Assentamentos de reforma agrária localizados na Amazônia, apesar de ocuparem apenas 5,3% da área do bioma, foram responsáveis por 13,5% de todo o desmatamento na região. Os dados, revelados em uma pesquisa divulgada nesta quinta-feira, 6, na revista PLoS One, reforçam o diagnóstico de que desmatamentos realizados em pequenas propriedades, mais difíceis de fiscalizar, têm desempenhado um papel decisivo na degradação da florestal.
A pesquisa analisou as taxas de conversão da vegetação natural para uso agropecuário em 1911 assentamentos criados desde 1970, que estão espalhados por 568 municípios da Amazônia. Para isso foram usadas imagens de satélite do sistema Prodes, do Instituto Nacional de Pesquisas Ambientais, por meio das quais os pesquisadores puderam comparar as taxas de redução da mata antes e depois da instalação do assentamento.
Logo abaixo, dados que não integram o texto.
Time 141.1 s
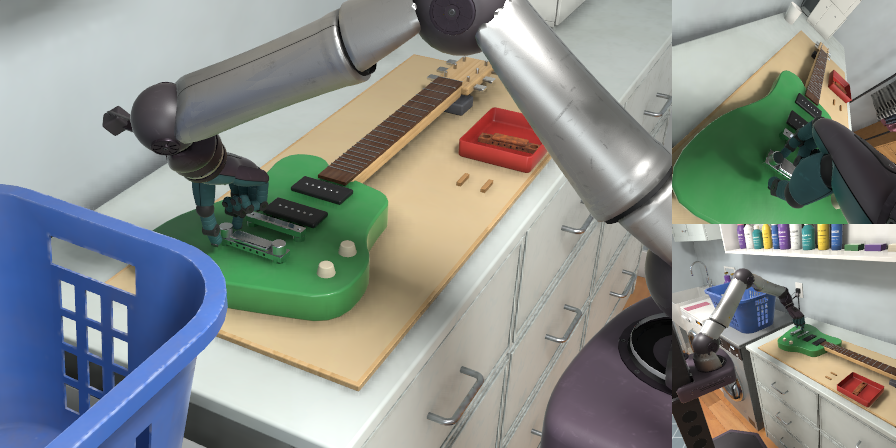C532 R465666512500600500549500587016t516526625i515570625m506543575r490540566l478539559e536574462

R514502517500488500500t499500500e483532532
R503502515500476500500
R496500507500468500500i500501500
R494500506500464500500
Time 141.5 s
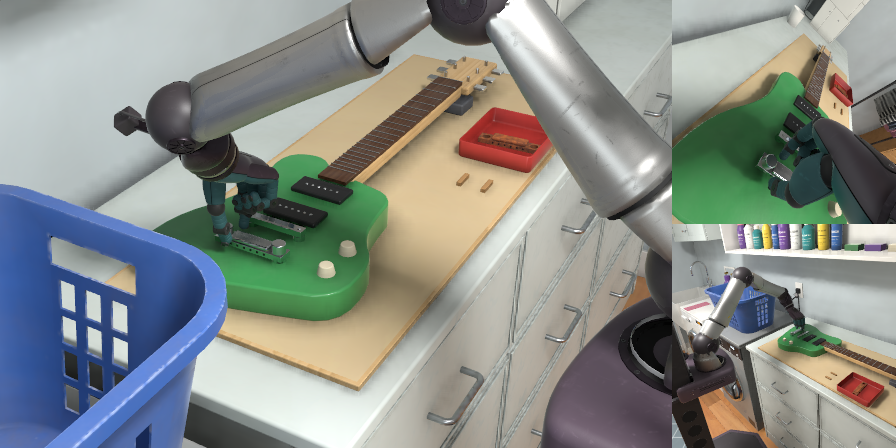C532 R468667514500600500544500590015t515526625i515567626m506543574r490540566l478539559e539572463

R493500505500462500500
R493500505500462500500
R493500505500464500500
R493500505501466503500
“O período e a distribuição espacial de desmatamento e das queimadas na nossa análise provê evidência irrefutável cronológica e espacial de conversão agropastoril tanto dentro quanto imediatamente nos arredores dos assentamentos ao longo da última década”, escrevem Maurício Schneider, da Consultoria Legislativa da Câmara dos Deputados, e Carlos Peres, da Universidade de East Anglia. Schneider fez a pesquisa durante pós-doutorado na universidade inglesa.
A dupla observou que os danos dentro dos assentamentos são, em média, 3 vezes o observado no município onde eles se encontram. E que, em média, essas propriedades perderam mais da metade (55,4%) da vegetação nativa que havia no local. Pelo Código Florestal, propriedades privadas dentro do bioma Amazônia só podem desmatar 20% da terra. Os localizados no Cerrado (que é parte da Amazônia Legal) podem no máximo 50%.
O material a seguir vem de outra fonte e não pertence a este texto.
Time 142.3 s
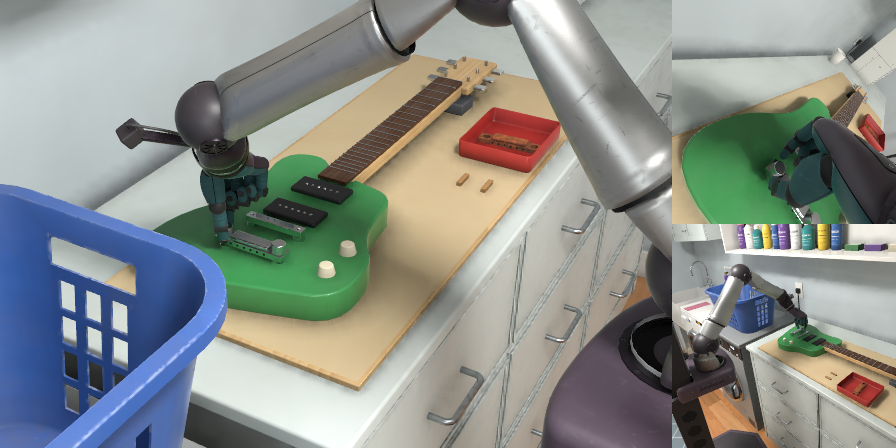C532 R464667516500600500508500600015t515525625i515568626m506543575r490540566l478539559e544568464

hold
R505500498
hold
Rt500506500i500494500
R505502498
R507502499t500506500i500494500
“Percebemos que os assentamentos localizados na região do arco do desmatamento (por onde a fronteira agrícola avança nas porção sudeste e sudoeste da Amazônia Legal) aumentaram essa pressão, e aqueles que estão em regiões mais remotas iniciaram o desmatamento nesses locais”, disse Schneider ao Estado.
“As repetidas migrações de pequenos agricultores oriundos do centro-sul do Brasil para a Amazônia é um verdadeiro contra-senso que só agrava o desmatamento. Por isso resolvemos avaliar sistematicamente o histórico de desmatamento e degração florestal tanto antes quanto após a chegada dos colonos em cada assentamento para entender as trajetórias de perda e degradação de habitat florestal em cada um deles”, complementa Peres.
Para Schneider, há uma competição entre os órgãos do governo no que se refere à Amazônia. “Ministério do Meio Ambiente e o Incra, cada um tem sua agenda, suas metas e nesses conflitos, o MMA sai perdendo sempre.” Ele defende que se for para colocar mais assentamentos na Amazônia, que fossem escolhidas áreas não sensíveis ou preferencialmente já degradadas. “Há 30 milhões de hectares de pastos degradados, que se usem eles”, diz.
Peres argumenta que há um problema na forma como os assentados encaram a terra, de um modo diferente que ribeirinhos ou indígenas o fazem. “Esse padrão de redistribuição de terras de valor agrícola bem variável não leva em conta que os assentados de outros polos do Brasil – que tem índole estritamente agrícola e mal adaptada para a região amazônica – não têm nenhum know-how nem vontade de ganhar a vida na Amazônia fazendo qualquer tipo de extrativismo forestal que possa ser definido como sustentável.”
Outro lado
Os pesquisadores rebatem, com esse estudo, o posicionamento oficial do Instituto Nacional de Colonização e Reforma Agrária (Incra), que afirma que a maior parte do desmatamento nos assentamentos ocorreu antes de eles serem estabelecidos.
Essa foi a justificativa dada após o Ministério Público Federal, em 2012, apontar o Incra como responsável por um terço do desmatamento na Amazônia e foi reapresentada agora diante do novo estudo. “Nossa análise mostrou que 64% da conversão da vegetação tinha ocorrido antes do assentamento. Esse é o valor com o qual trabalhamos até hoje”, disse ao jornal O Estado de S. Paulo Pedro Bruzzi, coordenador geral de Meio Ambiente e Recursos Naturais do Incra.
“O problema existe, o órgão está consciente, e por isso criamos o Programa Assentamentos Verdes, com 4 eixos: regularização ambiental e fundiária; valorização de ativos florestais, recuperação de passivos (das áreas que foram desmatadas) e por fim monitoramento e fiscalização. A diferença que vejo no Incra hoje é que há uma coordenação de meio ambiente estruturada, presente em todas as regionais, e estão todos conectados por esse plano”, disse.
Procurado pela reportagem, o Ministério do Meio Ambiente ainda não se pronunciou.